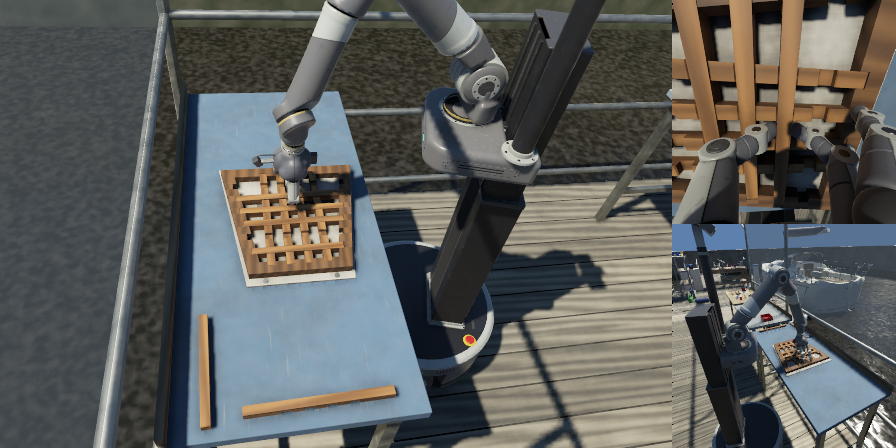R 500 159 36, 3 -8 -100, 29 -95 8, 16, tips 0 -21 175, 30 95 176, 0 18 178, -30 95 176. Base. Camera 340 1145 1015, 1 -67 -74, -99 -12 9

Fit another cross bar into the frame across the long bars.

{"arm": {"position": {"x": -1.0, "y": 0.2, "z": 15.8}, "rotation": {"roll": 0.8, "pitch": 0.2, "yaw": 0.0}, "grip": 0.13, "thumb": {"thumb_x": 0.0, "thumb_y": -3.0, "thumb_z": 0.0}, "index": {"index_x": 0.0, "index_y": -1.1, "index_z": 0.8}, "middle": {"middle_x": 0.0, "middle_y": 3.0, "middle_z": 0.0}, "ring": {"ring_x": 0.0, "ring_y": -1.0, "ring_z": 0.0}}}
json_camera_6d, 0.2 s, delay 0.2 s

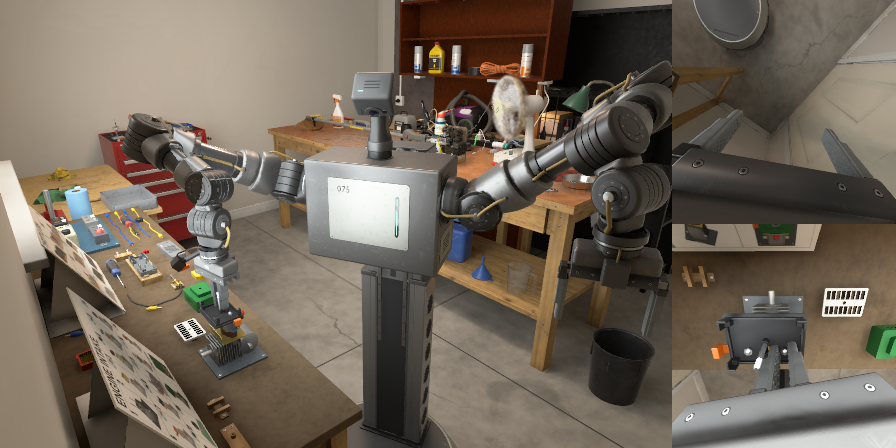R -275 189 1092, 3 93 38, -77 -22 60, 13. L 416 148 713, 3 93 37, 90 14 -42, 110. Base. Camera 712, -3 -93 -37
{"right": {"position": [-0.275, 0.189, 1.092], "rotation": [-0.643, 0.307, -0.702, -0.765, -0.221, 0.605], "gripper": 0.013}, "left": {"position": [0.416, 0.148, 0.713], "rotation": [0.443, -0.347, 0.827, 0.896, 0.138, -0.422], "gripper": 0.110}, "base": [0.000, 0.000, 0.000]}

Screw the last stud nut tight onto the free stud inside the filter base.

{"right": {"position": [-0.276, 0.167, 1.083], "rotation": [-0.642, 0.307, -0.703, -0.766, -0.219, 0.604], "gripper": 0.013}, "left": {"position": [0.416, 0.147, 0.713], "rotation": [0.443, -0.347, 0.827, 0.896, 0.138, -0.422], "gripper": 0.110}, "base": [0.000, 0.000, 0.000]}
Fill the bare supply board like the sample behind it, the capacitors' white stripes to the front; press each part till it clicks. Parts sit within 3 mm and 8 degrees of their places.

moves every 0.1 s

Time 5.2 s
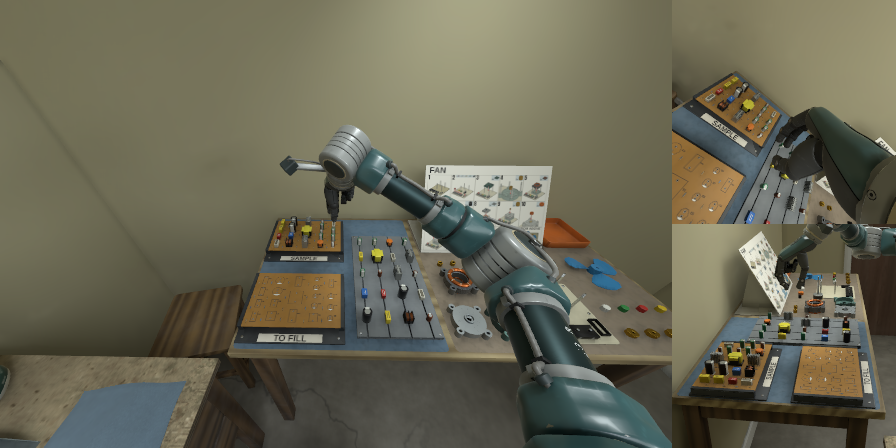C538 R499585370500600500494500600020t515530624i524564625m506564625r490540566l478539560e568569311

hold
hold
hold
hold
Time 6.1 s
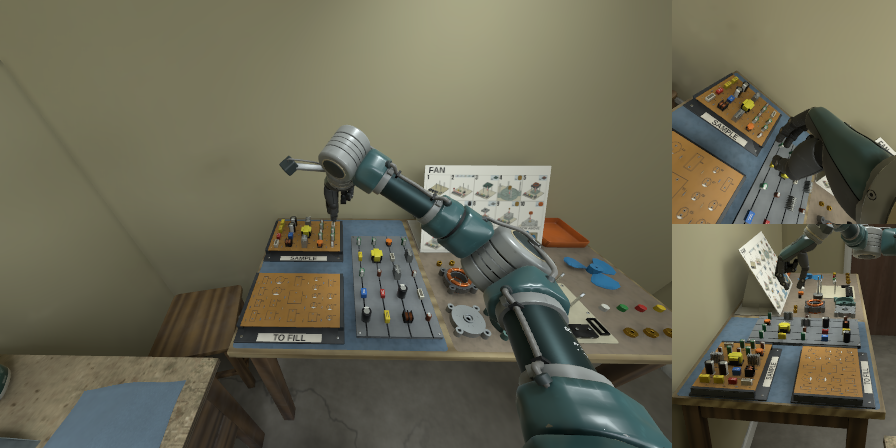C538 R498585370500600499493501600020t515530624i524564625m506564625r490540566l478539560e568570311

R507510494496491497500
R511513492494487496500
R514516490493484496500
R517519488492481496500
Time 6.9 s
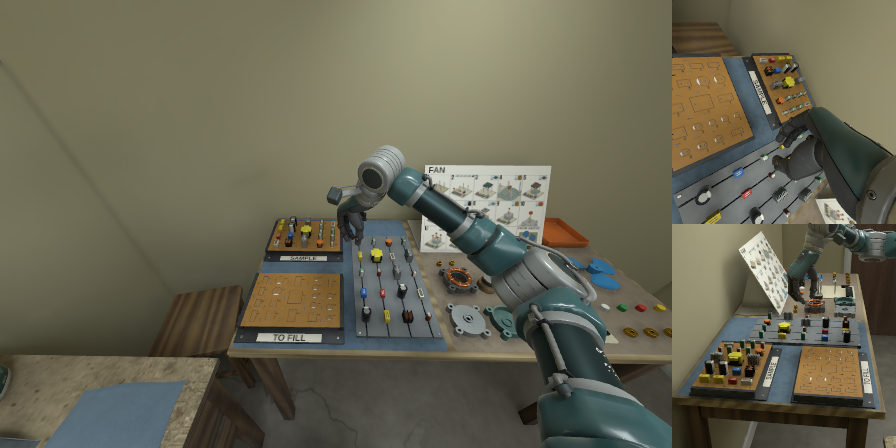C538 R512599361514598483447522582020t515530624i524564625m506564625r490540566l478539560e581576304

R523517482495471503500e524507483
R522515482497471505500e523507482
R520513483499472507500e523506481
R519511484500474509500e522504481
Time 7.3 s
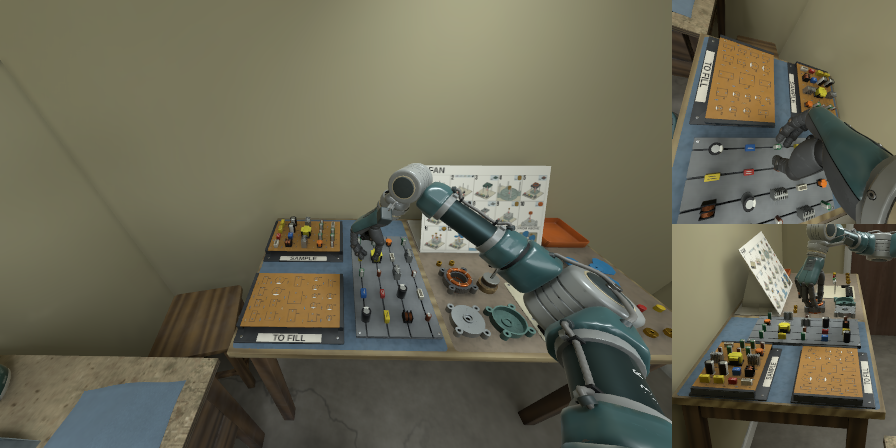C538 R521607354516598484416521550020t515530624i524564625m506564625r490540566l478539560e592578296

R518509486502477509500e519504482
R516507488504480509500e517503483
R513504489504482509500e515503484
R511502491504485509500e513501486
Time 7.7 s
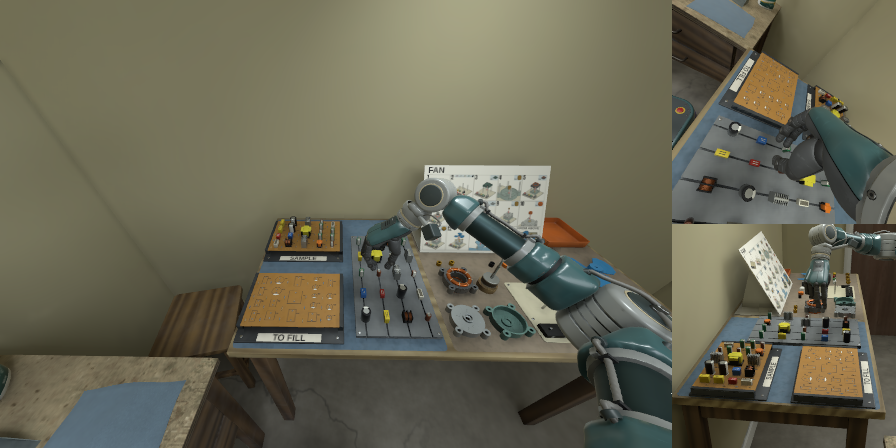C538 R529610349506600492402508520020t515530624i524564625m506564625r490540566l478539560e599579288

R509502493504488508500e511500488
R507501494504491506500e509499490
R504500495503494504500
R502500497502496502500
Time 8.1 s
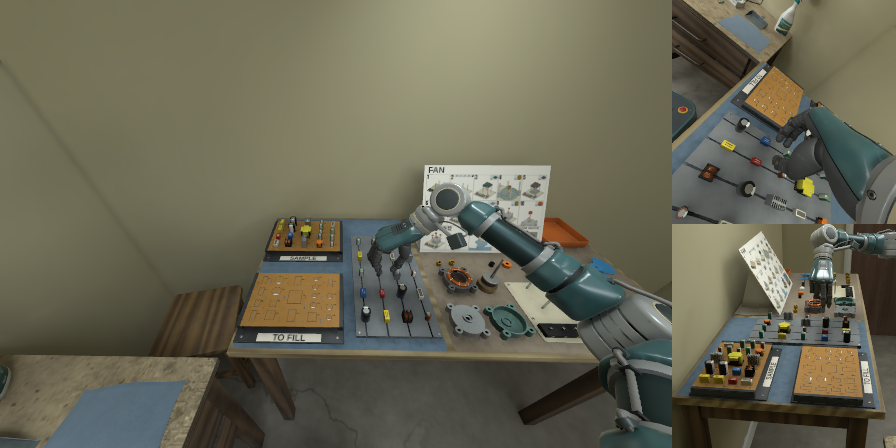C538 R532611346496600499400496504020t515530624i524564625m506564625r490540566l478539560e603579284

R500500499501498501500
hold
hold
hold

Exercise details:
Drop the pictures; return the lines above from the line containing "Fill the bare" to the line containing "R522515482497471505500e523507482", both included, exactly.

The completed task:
Fill the bare supply board like the sample behind it, the capacitors' white stripes to the front; press each part till it clicks. Parts sit within 3 mm and 8 degrees of their places.

moves every 0.1 s

Time 5.2 s
C538 R499585370500600500494500600020t515530624i524564625m506564625r490540566l478539560e568569311

hold
hold
hold
hold
Time 6.1 s
C538 R498585370500600499493501600020t515530624i524564625m506564625r490540566l478539560e568570311

R507510494496491497500
R511513492494487496500
R514516490493484496500
R517519488492481496500
Time 6.9 s
C538 R512599361514598483447522582020t515530624i524564625m506564625r490540566l478539560e581576304

R523517482495471503500e524507483
R522515482497471505500e523507482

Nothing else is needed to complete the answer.